Семейство Анкрана не благодарило его за свободу, но звон молота по зубилу был для Ярви достаточной благодарностью. Ральф наблюдал за работой, поставив ногу на низкую оградку и сложив на колене руки.
– Слабовато разбираюсь я в вопросах добродетели.
– Кто бы в них разбирался.
– Но это, по-моему, добрый поступок.
– Никому не рассказывай, а то меня уважать перестанут. – Какая-то старуха на том конце площади сверлила Ярви ненавидящим взглядом. Он помахал в ответ и улыбнулся – и та торопливо поковыляла прочь, бормоча под нос. – Кажись, я стал нашим местным злодеем.
– Если жизнь меня чему и научила, так это тому, что злодеев нет. Есть только люди, старающиеся сделать как лучше.
– Мое как лучше навлекло одни беды.
– Все могло выйти гораздо хуже, – Ральф свернул трубочкой язык и сплюнул. – Вдобавок ты молод. Старайся еще. Глядишь, по новой получится поприличнее.
Ярви с интересом сощурился на старого воина:
– Где это ты понабрался мудрости?
– А я всегда был необычайно зорким, просто тебя слепило сияние собственного ума.
– Порок всех королей. Надеюсь, я вполне молод, чтобы успеть научиться и скромности.
– Кому-то из нас скромность не повредит.
– А ты чему посвятишь свои преклонные годы? – спросил Ярви.
– Намедни, по случаю, великий владыка Атиль предложил мне местечко в своей личной страже.
– Потянуло запашком почестей! Ну ты как, согласился?
– Я сказал ему – нет.
– Да ладно?
– Почести – приманка для дураков. А во мне зудит чувство, что Атиль из тех хозяев, чьи слуги постоянно будут идти в расход.
– Ты на глазах все мудрее и мудрее.
– Еще недавно мне казалось, что моя жизнь кончена, но раз она началась опять, нет смысла стремиться ее укорачивать. – Ярви покосился на него и увидел, как Ральф косится в ответ. – И я подумал, вдруг да пригожусь своему одновесельнику?
– Мне?
– Разве однорукий служитель и разбойник, на пятнадцать лет переживший золотые годы, не добьются вместе всего, чего пожелают?

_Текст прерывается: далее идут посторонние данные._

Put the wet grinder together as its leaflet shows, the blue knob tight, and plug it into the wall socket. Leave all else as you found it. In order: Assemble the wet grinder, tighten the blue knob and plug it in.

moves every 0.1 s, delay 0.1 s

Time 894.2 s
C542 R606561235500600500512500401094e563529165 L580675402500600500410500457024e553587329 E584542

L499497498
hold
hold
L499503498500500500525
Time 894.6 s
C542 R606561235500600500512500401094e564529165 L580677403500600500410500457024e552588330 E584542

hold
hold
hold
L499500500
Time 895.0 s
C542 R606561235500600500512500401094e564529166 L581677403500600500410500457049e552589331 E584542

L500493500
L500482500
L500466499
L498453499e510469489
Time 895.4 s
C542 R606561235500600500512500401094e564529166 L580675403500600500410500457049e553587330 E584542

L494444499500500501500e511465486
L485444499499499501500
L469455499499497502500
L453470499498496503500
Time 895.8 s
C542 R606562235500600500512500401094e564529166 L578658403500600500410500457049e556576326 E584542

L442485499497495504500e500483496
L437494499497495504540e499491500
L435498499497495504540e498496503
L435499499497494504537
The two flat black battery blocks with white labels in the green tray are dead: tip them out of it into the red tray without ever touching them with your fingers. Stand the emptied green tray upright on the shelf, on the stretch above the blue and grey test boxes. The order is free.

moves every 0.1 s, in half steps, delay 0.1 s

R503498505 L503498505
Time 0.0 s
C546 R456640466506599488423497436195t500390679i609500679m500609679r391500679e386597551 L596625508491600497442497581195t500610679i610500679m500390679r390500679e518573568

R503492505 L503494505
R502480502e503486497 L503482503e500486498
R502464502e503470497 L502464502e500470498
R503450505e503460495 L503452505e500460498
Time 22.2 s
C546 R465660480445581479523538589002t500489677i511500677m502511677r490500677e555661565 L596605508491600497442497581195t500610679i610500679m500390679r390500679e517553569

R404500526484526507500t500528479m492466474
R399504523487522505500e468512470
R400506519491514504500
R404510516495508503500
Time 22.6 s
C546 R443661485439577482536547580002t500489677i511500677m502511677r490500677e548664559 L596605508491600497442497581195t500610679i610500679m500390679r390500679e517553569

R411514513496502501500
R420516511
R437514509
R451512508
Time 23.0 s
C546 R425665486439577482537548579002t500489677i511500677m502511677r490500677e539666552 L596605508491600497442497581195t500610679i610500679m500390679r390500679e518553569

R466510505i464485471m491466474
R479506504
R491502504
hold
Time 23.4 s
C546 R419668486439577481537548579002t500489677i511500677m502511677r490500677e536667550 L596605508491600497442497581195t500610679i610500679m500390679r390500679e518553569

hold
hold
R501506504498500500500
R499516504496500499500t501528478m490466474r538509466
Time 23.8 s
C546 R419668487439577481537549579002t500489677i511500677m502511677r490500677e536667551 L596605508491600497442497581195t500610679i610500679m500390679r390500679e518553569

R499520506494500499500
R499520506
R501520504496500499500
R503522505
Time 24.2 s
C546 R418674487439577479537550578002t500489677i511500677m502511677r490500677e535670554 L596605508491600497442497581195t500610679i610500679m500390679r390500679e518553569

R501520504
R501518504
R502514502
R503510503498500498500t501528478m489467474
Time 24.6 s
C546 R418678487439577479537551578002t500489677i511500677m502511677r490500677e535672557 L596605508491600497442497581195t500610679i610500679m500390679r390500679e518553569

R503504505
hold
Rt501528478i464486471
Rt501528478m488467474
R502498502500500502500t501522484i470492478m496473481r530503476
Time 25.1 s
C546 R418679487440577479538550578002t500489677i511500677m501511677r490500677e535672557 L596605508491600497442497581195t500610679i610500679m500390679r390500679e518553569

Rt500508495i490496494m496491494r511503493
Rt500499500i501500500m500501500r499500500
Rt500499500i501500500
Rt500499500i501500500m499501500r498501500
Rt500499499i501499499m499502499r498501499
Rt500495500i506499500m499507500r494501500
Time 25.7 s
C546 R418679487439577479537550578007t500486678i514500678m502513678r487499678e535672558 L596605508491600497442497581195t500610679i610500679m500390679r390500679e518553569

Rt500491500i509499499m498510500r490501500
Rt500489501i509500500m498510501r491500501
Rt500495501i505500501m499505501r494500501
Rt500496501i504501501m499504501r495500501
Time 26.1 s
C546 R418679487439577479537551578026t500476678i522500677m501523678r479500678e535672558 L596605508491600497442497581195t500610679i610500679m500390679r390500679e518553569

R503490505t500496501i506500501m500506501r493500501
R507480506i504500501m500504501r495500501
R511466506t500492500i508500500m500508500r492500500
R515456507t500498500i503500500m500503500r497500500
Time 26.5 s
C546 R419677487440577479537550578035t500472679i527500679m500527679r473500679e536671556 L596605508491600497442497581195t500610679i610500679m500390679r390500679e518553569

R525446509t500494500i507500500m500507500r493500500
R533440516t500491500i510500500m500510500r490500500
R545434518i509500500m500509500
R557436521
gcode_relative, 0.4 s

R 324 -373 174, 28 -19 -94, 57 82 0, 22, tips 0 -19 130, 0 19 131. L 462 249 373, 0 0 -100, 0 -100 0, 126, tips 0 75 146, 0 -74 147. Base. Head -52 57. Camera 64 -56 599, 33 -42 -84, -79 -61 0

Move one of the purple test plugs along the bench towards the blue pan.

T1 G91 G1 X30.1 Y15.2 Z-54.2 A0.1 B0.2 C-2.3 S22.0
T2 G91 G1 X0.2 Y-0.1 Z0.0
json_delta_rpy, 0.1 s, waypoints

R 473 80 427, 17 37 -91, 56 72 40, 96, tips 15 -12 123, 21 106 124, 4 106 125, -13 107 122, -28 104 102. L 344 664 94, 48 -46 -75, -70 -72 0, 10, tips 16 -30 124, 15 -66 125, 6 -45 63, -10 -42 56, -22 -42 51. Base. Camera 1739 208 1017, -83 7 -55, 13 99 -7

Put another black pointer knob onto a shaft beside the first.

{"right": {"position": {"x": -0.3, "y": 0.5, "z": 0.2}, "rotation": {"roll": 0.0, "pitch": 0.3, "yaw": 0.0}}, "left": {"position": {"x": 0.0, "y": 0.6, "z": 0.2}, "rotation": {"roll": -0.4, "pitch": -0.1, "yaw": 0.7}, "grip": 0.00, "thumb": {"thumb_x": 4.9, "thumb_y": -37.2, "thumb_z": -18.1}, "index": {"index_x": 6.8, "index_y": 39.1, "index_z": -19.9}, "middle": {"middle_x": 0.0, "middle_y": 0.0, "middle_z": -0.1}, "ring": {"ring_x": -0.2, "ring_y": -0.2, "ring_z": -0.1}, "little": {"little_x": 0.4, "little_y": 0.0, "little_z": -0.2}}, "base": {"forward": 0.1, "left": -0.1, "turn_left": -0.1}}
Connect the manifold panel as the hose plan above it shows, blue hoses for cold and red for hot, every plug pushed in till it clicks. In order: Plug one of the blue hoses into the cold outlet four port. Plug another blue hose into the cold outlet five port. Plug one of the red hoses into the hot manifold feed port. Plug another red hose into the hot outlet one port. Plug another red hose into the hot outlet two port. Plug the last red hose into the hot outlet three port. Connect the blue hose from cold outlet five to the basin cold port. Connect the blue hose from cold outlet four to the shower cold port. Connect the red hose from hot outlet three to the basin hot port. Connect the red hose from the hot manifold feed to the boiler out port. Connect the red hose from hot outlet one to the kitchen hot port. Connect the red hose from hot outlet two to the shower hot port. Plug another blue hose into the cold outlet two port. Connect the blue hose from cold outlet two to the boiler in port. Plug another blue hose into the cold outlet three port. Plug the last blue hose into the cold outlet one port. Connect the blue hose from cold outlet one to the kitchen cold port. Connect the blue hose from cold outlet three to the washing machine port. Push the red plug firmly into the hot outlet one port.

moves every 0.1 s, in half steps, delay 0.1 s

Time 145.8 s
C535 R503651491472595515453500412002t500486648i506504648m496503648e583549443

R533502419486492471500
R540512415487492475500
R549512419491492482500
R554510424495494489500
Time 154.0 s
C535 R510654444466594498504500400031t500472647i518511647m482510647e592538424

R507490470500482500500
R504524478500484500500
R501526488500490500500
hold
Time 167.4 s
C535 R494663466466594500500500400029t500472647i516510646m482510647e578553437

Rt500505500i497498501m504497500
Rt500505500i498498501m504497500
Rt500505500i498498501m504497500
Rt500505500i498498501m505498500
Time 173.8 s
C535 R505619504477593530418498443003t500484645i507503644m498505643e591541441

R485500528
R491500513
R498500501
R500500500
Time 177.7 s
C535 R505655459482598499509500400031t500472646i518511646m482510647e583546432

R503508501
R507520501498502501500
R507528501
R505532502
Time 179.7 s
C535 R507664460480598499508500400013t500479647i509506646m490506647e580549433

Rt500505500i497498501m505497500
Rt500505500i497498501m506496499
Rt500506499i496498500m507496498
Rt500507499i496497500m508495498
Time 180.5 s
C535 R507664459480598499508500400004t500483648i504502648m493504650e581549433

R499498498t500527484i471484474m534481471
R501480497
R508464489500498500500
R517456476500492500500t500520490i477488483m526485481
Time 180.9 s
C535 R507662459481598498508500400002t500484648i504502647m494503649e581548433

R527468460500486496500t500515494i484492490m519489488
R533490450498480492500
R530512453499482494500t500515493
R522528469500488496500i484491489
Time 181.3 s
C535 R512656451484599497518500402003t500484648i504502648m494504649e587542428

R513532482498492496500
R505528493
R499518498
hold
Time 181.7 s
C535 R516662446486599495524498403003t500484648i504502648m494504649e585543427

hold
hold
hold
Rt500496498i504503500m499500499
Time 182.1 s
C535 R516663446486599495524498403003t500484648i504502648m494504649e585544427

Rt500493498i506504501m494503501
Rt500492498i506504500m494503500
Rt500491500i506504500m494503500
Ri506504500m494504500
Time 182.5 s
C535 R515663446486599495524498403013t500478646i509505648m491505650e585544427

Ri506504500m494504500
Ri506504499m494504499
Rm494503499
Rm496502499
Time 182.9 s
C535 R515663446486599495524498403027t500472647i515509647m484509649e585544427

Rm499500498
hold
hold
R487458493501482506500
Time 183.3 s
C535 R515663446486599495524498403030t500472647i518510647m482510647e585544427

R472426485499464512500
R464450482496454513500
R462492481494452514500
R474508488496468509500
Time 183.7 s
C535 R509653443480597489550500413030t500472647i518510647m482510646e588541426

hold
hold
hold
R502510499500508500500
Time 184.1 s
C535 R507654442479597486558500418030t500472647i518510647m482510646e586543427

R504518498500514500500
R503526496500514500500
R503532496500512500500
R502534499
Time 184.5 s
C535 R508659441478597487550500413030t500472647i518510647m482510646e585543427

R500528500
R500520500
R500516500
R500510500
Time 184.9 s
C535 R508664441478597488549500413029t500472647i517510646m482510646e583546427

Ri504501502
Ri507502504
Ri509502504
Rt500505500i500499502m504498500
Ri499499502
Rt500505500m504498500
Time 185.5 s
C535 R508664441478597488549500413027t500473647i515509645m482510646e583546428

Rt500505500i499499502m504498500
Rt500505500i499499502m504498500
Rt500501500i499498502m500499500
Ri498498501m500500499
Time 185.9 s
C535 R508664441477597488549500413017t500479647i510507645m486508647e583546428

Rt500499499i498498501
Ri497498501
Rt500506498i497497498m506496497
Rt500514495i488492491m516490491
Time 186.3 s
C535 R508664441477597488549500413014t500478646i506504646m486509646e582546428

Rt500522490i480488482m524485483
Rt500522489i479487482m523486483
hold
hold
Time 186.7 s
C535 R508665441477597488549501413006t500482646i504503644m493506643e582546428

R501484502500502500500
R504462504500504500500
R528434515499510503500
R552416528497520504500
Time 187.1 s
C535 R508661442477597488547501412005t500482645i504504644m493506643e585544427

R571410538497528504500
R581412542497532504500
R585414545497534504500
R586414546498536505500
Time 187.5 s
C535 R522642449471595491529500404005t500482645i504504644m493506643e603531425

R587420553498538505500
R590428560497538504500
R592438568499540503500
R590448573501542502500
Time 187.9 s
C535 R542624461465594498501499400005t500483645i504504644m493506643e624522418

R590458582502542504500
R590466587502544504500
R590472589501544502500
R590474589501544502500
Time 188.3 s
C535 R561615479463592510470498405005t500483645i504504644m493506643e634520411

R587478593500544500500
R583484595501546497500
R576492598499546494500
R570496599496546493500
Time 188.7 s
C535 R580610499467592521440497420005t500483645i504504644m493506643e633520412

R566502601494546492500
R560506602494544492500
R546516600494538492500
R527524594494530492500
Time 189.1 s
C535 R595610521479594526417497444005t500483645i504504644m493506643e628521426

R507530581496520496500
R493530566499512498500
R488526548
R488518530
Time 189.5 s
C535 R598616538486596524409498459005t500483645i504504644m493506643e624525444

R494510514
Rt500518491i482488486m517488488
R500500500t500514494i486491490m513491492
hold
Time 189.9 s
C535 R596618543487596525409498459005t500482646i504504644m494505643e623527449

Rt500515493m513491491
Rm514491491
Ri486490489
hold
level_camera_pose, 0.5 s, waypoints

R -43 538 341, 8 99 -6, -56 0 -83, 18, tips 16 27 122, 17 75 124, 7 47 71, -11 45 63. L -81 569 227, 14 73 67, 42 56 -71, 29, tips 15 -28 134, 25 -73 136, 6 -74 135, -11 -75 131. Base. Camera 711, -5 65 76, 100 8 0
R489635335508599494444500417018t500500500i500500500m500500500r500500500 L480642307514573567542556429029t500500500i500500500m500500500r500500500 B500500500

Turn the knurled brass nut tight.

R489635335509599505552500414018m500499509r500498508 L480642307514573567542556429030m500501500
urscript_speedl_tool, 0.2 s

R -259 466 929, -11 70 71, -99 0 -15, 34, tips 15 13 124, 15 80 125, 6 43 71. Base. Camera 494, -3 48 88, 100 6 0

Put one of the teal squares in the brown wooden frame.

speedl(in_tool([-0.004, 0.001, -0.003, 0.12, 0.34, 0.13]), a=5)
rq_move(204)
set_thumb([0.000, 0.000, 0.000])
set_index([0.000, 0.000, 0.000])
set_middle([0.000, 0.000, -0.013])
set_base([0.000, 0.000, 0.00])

С последним ударом ошейник распался надвое, и сынишка Анкрана встал, растерянно потирая шею. Его мать подняла его на руки и поцеловала в волосенки.
– Я не остался один, – прошептал Ярви.
Ральф прижал его к себе и стиснул в сокрушительном объятии.
– Пока я жив – не останешься, одновесельник.
Мероприятие проводили с размахом.
Многие владетельные дома Гетланда придут в ярость от того, что новости о возвращении короля Атиля доберутся до них уже после того, как отгремит его свадьба, и им не удастся блеснуть величием на событии, которое поселится в людской памяти надолго.
Несомненно, и всемогущий Верховный король на троне в Скегенхаусе, и праматерь Вексен у него под боком не возликуют от таких новостей – что не преминула отметить мать Гундринг.
Но мать Ярви отмела мановением руки все возражения и сказала:
– Их гнев для меня – пыль. – Лайтлин вновь стала Золотой Королевой. Раз она сказала – значит, дело, почитай, сделано.
И вот изваяния в Зале Богов украсили гирляндами из весенних первоцветов, к Черному престолу навалили целую кучу роскошных свадебных подарков, и народу под куполом набилось, что овец в хлеву на зимовке, – пространство подернулось сизым туманом их дыхания.
Благословенная чета пропела обеты друг другу пред ликами богов и людей, лучи солнца с потолка высекали пламя на глянце доспехов короля и вгоняющих в оторопь драгоценностях королевы – и все гости рукоплескали, несмотря на то что, по мнению Ярви, голос Атиля никуда не годился, да и материн был не намного приятнее.